За долгие годы своего властвования он сильно изменил, переработал и трансформировал первоначальные масонские идеи мировой революции, а вернувшись из Ирана, поставил последнюю точку, упразднив ее штаб – Коминтерн. Он жесткой рукой затыкал рты недовольным и визгливым теоретикам мирового господства пролетариата и, как в тридцать седьмом, нещадно бросал их в лагеря, и одновременно понимал, что это не совсем убедительный аргумент, не доказательство своей непричастности к корневой идеологии. На его ногах гирями висел природный порок – пугающий призрак коммунизма, и даже если бы он всецело от него отказался сейчас – все равно бы не убедил Запад в своей лояльности.
Над миром довлел извечный страх, уходящий корнями в глубокую историю, еще в сармато-скифские времена, ибо война пробудила и всколыхнула всегда дремлющий страстный и высокий дух русского народа. Не освободителей видела Европа в тяжелой поступи Красной Армии и даже не ее цвет – высвобожденную энергию духа библейского народа севера Магога и князя их, Гога.
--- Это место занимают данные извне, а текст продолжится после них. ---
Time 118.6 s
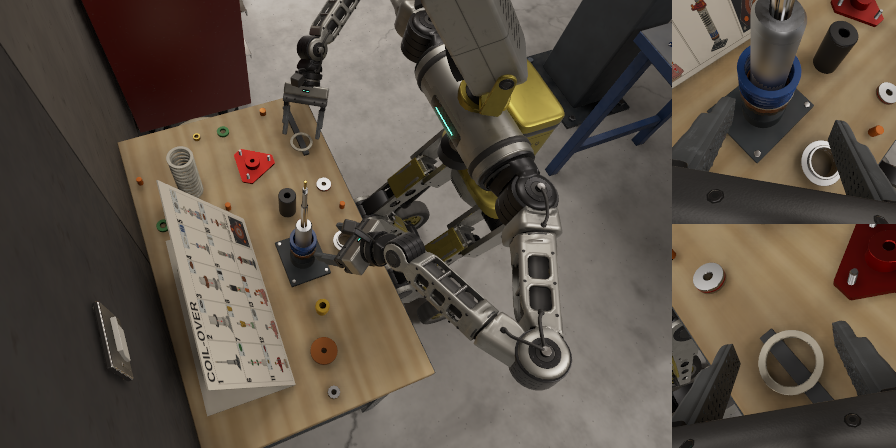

Они помнили набеги неведомых (потому что не желали ведать) народов с Востока, помнили Атиллу с его воинством, щиты, приколоченные к воротам Царьграда; и уж совсем ярко стояли в сознании Суворов со своим войском, казаки на улицах Берлина и Парижа.
Страх тоже был библейский, наследственный, генетический и неисправимый. И по качествам своим он был не тем, что делает человека вялым, беспомощным, приводит его в шок; он вызывал иную реакцию – крайнюю агрессию, жажду выжить любым путем, замкнутость и вероломство. Идеологическое рабство, неволя, по соображениям религиозных или иных воззрений, в сравнении с ним была роскошью страдающего от внутренней силы и естественных заблуждений народа. Ничто так не унижало человека, как рабство, продиктованное извечным страхом, и потому народы-невольники всю свою историю сеяли страх, порабощая своих соплеменников и слабых соседей. И одновременно стремились к свободе, как к иному образу жизни, как к мечте, превращали ее в культ, поклонялись тому, чего никогда невозможно достичь, испытывая страх.
Русь не ведала рабства по той причине, что не ведала страха.
Верховный это понимал точно так же, как и то, что сохранение мира и сожительство в нем возможно лишь в поддержании равновесия страха с умением и чувством баланса канатоходца.
Ибо нет ничего опаснее в мире насмерть перепуганного человека, владеющего кинжалом...
Другого пути не существовало, и это он тоже осознал еще на Тегеранской встрече.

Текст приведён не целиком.